オ〇ニストによる音楽批評

The Antlers/Familiars

2014/09/06 22:37 投稿

  • タグ:
  • ドリームポップ
  • スロウコア
  • ジャズ
  • インディ



1. Palace
2. Doppelgänger
3. Hotel
4. Intruders
5. Director
6. Revisited
7. Parade
8. Surrender
9. Refuge

USはNYマンハッタン出身、現在はブルックリンで活動するインディロック/スロウコア/ドリームポップバンドの5th。前作「Burst Apart」では同じくブルックリン勢のGrizzly BearやUKのWild Beastsなどの動物系インディバンド同様ドリーミングなインディポップスを展開、ピッチ含む各メディアで概ね好評を得ていた彼らですが、Beach Houseの名盤「Teen Dream」「Bloom」やYYYs,TV on the Radioなどを手掛けたChris Coadyをプロデューサー/エンジニアに迎えたこの新作「Familiars」において新たな境地を切り開いている。それはTrue Widowの最新作ほどダークではないもののスロウコア/サッドコアの要素を取り入れた結果、ドリーミングな感覚はそのままに過去作以上にゆったりとトリップ出来ちゃうような心地よい作風へと変化を遂げた。

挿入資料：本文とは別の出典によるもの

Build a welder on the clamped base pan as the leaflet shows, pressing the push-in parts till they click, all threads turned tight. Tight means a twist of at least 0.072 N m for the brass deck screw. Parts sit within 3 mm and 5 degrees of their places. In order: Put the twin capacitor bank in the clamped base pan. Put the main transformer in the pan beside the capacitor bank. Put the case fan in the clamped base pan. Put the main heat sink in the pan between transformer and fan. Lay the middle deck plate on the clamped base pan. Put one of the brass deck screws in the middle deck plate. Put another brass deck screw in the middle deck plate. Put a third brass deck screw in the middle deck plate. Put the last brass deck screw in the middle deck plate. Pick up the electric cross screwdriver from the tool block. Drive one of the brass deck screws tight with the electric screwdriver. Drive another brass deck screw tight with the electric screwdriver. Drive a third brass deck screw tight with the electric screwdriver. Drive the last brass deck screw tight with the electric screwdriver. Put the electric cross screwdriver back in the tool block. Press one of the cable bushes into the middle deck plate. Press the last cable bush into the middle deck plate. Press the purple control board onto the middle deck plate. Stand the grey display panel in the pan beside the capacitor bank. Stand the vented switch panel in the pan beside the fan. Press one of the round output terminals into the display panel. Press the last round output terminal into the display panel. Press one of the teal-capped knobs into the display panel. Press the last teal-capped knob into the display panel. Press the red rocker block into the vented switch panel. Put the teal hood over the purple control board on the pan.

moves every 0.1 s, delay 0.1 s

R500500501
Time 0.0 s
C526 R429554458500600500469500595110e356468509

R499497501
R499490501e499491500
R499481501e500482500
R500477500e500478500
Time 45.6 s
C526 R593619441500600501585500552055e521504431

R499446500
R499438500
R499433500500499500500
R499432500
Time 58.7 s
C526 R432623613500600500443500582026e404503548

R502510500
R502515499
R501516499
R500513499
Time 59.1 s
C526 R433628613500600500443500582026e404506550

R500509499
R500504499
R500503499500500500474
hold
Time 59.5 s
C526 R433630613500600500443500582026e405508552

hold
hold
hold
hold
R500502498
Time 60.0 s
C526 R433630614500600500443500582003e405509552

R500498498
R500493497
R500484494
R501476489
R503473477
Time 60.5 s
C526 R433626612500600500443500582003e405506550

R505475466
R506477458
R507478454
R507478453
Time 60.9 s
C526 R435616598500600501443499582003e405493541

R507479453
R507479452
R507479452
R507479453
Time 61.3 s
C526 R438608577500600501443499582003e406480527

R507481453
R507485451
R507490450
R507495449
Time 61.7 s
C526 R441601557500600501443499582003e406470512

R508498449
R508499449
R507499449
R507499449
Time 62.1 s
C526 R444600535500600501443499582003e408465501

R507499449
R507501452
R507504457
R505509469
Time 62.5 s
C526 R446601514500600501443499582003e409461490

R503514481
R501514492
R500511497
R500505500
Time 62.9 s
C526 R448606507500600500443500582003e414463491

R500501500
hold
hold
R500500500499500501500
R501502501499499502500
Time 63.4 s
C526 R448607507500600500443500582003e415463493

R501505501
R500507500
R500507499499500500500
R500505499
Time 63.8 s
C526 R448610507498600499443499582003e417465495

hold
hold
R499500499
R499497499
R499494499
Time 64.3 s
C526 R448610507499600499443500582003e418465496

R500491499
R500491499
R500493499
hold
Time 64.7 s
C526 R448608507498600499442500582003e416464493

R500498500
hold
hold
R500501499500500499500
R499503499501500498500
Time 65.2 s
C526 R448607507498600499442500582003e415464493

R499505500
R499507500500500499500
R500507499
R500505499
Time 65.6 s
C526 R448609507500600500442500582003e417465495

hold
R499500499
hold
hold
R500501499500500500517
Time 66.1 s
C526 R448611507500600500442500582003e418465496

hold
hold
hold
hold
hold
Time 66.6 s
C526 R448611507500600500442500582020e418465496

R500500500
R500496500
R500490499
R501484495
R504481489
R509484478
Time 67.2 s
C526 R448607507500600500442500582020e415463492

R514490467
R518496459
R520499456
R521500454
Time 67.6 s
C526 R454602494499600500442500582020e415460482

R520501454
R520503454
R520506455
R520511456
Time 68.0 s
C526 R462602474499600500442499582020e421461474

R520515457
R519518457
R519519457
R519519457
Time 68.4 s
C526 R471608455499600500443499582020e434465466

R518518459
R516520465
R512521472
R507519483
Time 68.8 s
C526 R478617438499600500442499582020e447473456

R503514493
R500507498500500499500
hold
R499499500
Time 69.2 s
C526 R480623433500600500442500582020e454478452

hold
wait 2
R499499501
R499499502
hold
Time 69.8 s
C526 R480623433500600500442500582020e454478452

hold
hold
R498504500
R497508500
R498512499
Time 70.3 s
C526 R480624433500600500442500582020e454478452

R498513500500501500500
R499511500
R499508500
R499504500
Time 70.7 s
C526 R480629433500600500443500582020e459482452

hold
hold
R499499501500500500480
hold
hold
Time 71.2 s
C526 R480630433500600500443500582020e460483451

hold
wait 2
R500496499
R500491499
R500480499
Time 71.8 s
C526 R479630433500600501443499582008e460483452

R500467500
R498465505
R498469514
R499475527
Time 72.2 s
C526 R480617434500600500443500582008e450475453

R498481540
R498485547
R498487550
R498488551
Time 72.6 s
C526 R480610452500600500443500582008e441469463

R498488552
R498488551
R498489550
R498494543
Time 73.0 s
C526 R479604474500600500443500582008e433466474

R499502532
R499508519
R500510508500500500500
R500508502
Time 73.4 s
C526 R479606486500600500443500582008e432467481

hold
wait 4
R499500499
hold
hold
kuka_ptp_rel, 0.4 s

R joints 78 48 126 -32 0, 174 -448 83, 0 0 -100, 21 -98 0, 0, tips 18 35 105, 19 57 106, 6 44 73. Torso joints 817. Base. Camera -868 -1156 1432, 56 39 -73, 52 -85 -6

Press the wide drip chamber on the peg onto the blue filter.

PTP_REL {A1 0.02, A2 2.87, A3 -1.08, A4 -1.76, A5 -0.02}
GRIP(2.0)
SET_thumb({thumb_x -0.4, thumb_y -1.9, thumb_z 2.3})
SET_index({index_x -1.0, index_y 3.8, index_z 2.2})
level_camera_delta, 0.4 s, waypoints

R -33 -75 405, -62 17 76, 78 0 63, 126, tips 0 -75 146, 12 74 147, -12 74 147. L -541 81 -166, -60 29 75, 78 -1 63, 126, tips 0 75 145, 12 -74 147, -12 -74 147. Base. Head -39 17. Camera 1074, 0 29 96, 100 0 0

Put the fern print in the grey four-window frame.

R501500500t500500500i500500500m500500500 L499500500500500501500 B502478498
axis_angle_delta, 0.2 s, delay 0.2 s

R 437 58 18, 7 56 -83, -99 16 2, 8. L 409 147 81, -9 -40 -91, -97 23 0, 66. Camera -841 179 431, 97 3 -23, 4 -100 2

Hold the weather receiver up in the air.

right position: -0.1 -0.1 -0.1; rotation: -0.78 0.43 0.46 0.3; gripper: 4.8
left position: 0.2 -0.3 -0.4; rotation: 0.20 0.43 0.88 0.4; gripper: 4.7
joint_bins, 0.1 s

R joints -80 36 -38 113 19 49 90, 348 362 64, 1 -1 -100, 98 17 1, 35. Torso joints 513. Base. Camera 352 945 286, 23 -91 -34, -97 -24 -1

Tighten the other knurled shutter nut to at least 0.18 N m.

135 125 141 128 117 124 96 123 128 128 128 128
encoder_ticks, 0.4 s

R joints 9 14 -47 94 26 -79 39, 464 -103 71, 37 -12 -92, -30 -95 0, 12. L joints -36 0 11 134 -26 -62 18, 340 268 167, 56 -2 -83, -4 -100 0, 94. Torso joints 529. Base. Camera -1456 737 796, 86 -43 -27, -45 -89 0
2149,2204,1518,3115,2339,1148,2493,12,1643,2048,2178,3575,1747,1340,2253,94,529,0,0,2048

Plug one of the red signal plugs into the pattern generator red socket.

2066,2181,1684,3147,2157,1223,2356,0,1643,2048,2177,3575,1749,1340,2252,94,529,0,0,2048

ゆったりとしたホーンの音色にPeter Silbermanの時に切なく感情的なファルセットヴォーカルが合わさり、ぼんやりと夜空を眺めているようなドリーミング極まりないリードトラックにして名曲クラスの1. Palaceからして前作以上にスロウな感覚を強めていることが分かる。続く2. Doppelgängerでは更に繊細なサウンドを奏で、ジャジ―なサックスを溶け込ませてしみじみとした気分にさせてくれる。温かみのある動物系インディフォーク路線の3. Hotel、穏やかなジャズインディからポストロック的な流れでもって鮮やかに音の強さが増していく5. Director、チェンバーロック/フォークな音の温かみに優雅なジャズ演奏がエレガンスに絡んでいく6. Revisited、Grizzly Bearあたりを彷彿とさせるインディフォーク路線な7. Parade、ラストの9. Refugeも優等生らしくジャズ絡みの穏やかなナンバーで終始黄昏るような繊細なインディフォークでとても癒された作品でした。

上でも書いたようにスロウコアへの接近も本作のポイントなんだけど、サックスやホーンなどのジャズ要素が濃くなっている点も見逃せない。本来の美しいメロディが溶け込んだドリーミングな楽曲との相性は抜群。尚突然こういう路線へと走ったのかと最初は思っていましたが、後から調べてみたところ4th以降に発表されたEPでスロウコアっぽいことやろうとしてたらしいんで、本作がその路線の完成系と捉えてもらえばいいかなと。でも本来の緩い音楽性の延長上で変化してるあたり聴いてる側としても非常に安心感を覚えるし、今更だけどホント優等生的なバンドだと改めて感じましたね。流石に名盤「Hospice」と比べたら劣るかなとは思いますが、個人的にはかなり気に入った作品で今年のベスト候補の一枚ではあります。